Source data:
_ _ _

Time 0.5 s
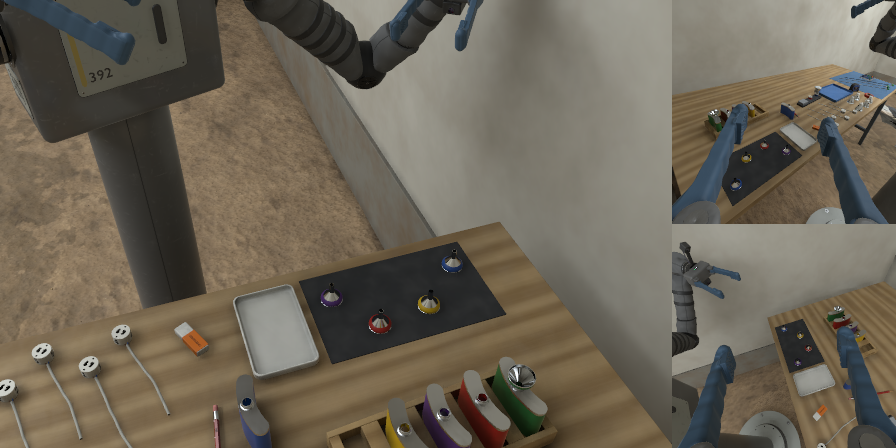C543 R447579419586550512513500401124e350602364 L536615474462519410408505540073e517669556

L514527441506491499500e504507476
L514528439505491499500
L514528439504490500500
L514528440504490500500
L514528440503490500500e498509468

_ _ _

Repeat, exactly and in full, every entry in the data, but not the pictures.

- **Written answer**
Time 0.5 s
C543 R447579419586550512513500401124e350602364 L536615474462519410408505540073e517669556

L514527441506491499500e504507476
L514528439505491499500
L514528439504490500500
L514528440504490500500
L514528440503490500500e498509468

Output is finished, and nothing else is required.